College recruiting information
| Name | Hometown | School | Height | Weight | Commit date |
| Joseph Bertrand SG | Sterling, IL | Sterling High School | 6 ft 5 in (1.96 m) | 185 lb (84 kg) | Oct 12, 2008 |
Recruit ratings: Scout: Rivals: (88)
Overall recruit ranking: Scout: #15 (SG) Rivals: #31 (SG) ESPN: #47 (SG)
Note: In many cases, Scout, Rivals, 247Sports, On3, and ESPN may conflict in their listings of height and weight.; In these cases, the average was taken. ESPN grades are on a 100-point scale.; Sources: "Illinois Commit List for 2009". Rivals. Retrieved 2014-11-13.; "Men's Basketball Recruiting". Scout. Retrieved 2014-11-13.; "ESPN - Illinois Fighting Illini Basketball Recruiting 2009". ESPN. Retrieved 2014-11-13.; "Scout.com Team Recruiting Rankings". Scout. Retrieved 2014-11-13.; "2009 Team Ranking". Rivals. Retrieved 2014-11-13.;

==Collegiate career==
Entering the University of Illinois during the 2009–10 season, Bertrand suffered a tear in his right Lateral meniscus during individual, preseason workouts. The injury, which required surgery, forced Bertrand to take a Medical redshirt as a true freshman. During his redshirt freshman season, Bertrand saw limited time off the bench as the 2010–11 Fighting Illini featured a starting line-up of four seniors and a regular rotation of a former Illinois Mr. Basketball winner and a former McDonald's All-American in Brandon Paul and Jereme Richmond, respectively. In total, Bertrand saw action in 15 games during the 2010–11 season.

===College statistics===

| Year | Team | GP | GS | MPG | FG% | 3P% | FT% | RPG | APG | SPG | BPG | PPG |
|---|---|---|---|---|---|---|---|---|---|---|---|---|
| 2009–10 | Illinois | Did not play due to Medical redshirt |  |  |  |  |  |  |  |  |  |  |
| 2010–11 | Illinois | 13 | 0 | 3.8 | .538 | .000 | .750 | 0.5 | 0.3 | 0.08 | 0.15 | 1.3 |
| 2011–12 | Illinois | 32 | 14 | 20.2 | .538 | .300 | .733 | 2.7 | 1.3 | 0.34 | 0.16 | 6.5 |
| 2012–13 | Illinois | 35 | 5 | 22.7 | .502 | .321 | .773 | 4.1 | 0.6 | 0.91 | 0.17 | 7.3 |
| 2013–14 | Illinois | 35 | 23 | 25.1 | .481 | .385 | .680 | 3.8 | 0.8 | 0.66 | 0.00 | 8.5 |

==Professional career==
After going undrafted in the 2014 NBA draft, and talking to teams in both Austria and China, Bertrand joined Larochette in Luxembourg.
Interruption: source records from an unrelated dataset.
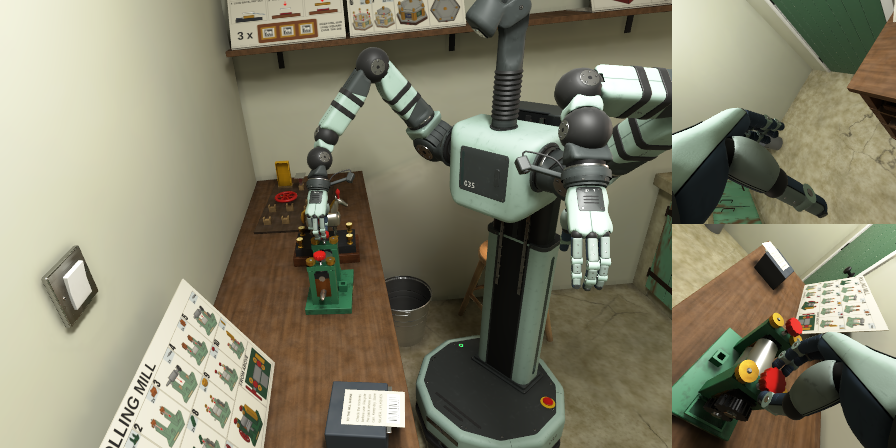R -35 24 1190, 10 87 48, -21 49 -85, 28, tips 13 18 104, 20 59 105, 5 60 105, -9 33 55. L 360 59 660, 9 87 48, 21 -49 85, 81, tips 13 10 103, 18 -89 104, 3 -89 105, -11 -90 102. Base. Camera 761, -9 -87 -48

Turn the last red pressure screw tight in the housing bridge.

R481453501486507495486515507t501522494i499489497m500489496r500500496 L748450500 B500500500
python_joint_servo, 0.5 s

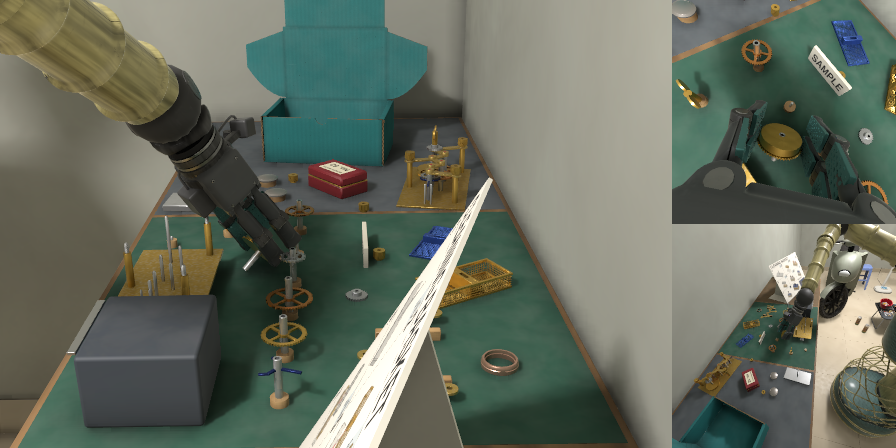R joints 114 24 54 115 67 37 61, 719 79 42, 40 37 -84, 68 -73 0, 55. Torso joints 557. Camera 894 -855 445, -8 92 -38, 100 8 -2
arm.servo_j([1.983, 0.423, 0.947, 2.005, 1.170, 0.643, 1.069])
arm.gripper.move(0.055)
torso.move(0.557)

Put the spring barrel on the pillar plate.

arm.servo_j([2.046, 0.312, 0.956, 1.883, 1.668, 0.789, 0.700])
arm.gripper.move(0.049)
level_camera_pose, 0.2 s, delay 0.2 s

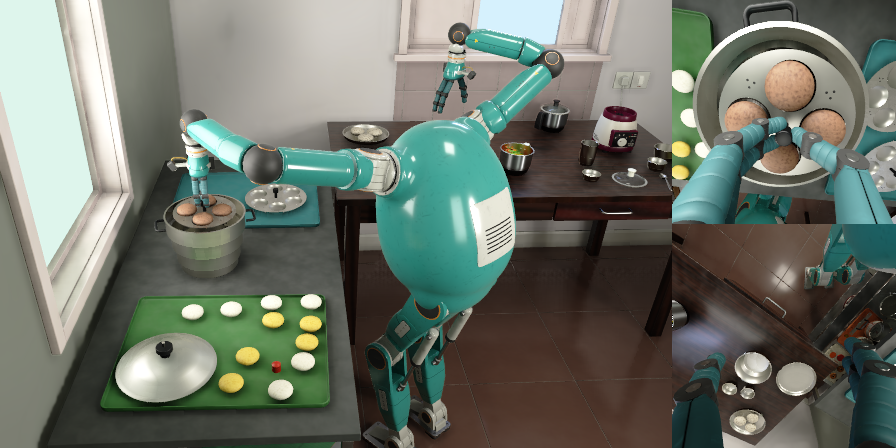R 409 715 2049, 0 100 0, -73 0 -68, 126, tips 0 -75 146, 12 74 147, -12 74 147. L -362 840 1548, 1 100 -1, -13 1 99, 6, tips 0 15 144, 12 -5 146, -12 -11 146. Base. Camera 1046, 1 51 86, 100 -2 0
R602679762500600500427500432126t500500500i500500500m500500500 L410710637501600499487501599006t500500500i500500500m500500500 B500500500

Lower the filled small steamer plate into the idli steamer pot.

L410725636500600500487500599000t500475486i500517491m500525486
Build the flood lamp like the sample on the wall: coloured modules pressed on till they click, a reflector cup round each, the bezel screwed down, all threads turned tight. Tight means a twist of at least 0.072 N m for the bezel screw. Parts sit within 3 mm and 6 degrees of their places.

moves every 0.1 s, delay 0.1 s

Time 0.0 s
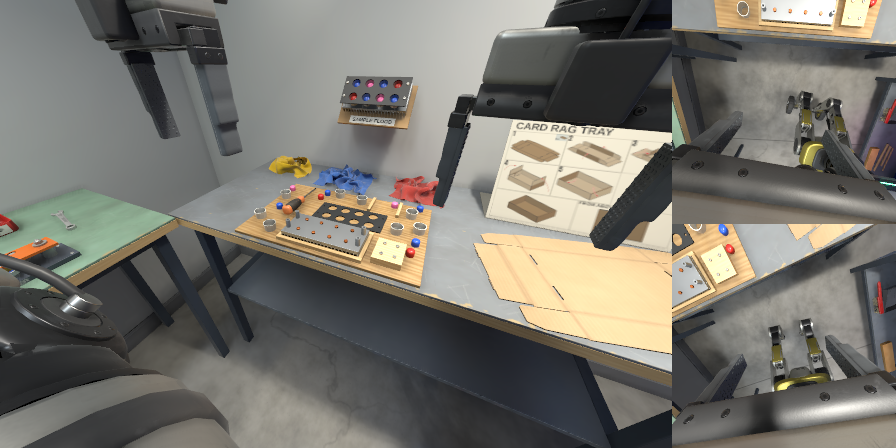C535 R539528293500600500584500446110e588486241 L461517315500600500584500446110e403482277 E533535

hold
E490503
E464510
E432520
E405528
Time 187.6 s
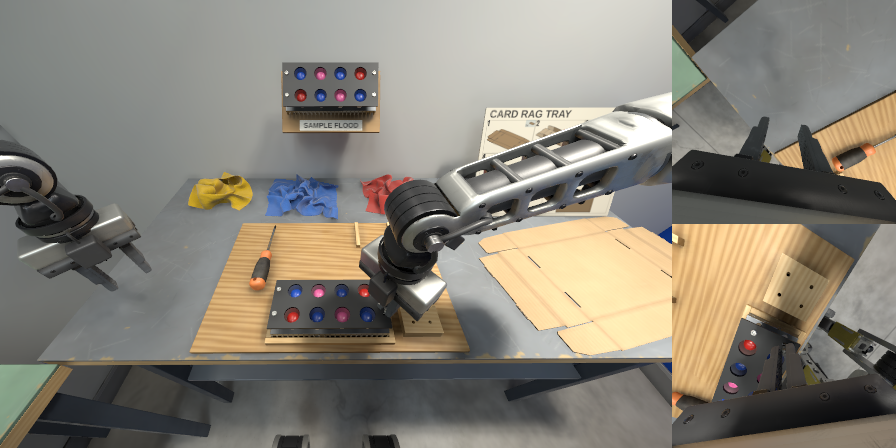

On November 1, 2014 Bertrand was selected by the Westchester Knicks as their first pick in the 2014 NBA Development League Draft. Bertrand was then waived by the Westchester Knicks at the end of training camp on November 13, 2014. Bertrand later signed with Nauticos de Mazatlan of the CIBACOPA league in Mexico. On November 12, 2015, Bertrand signed with the Halifax Hurricanes of the National Basketball League of Canada (NBL). On March 6, 2016, he was waived by Halifax, however, he signed with the Island Storm nine days later.